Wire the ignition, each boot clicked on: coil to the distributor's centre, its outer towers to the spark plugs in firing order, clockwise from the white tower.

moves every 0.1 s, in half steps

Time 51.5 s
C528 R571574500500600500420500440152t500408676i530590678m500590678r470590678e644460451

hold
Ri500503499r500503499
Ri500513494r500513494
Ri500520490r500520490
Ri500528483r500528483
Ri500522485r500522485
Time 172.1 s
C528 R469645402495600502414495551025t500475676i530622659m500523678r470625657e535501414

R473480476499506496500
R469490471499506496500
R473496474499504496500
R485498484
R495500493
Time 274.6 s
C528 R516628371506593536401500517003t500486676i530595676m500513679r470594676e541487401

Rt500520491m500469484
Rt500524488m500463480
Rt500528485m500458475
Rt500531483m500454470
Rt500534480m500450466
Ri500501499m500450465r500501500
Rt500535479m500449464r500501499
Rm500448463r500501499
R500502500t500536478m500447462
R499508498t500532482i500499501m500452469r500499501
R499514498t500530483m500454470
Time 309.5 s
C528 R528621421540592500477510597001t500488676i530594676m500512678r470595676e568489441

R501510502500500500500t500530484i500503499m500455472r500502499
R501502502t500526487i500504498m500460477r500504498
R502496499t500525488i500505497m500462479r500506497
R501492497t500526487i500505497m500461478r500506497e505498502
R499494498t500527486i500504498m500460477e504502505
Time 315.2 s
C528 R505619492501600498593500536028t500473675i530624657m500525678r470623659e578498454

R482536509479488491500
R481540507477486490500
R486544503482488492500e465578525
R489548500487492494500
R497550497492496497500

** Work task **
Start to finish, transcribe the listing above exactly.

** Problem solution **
Wire the ignition, each boot clicked on: coil to the distributor's centre, its outer towers to the spark plugs in firing order, clockwise from the white tower.

moves every 0.1 s, in half steps

Time 51.5 s
C528 R571574500500600500420500440152t500408676i530590678m500590678r470590678e644460451

hold
Ri500503499r500503499
Ri500513494r500513494
Ri500520490r500520490
Ri500528483r500528483
Ri500522485r500522485
Time 172.1 s
C528 R469645402495600502414495551025t500475676i530622659m500523678r470625657e535501414

R473480476499506496500
R469490471499506496500
R473496474499504496500
R485498484
R495500493
Time 274.6 s
C528 R516628371506593536401500517003t500486676i530595676m500513679r470594676e541487401

Rt500520491m500469484
Rt500524488m500463480
Rt500528485m500458475
Rt500531483m500454470
Rt500534480m500450466
Ri500501499m500450465r500501500
Rt500535479m500449464r500501499
Rm500448463r500501499
R500502500t500536478m500447462
R499508498t500532482i500499501m500452469r500499501
R499514498t500530483m500454470
Time 309.5 s
C528 R528621421540592500477510597001t500488676i530594676m500512678r470595676e568489441

R501510502500500500500t500530484i500503499m500455472r500502499
R501502502t500526487i500504498m500460477r500504498
R502496499t500525488i500505497m500462479r500506497
R501492497t500526487i500505497m500461478r500506497e505498502
R499494498t500527486i500504498m500460477e504502505
Time 315.2 s
C528 R505619492501600498593500536028t500473675i530624657m500525678r470623659e578498454

R482536509479488491500
R481540507477486490500
R486544503482488492500e465578525
R489548500487492494500
R497550497492496497500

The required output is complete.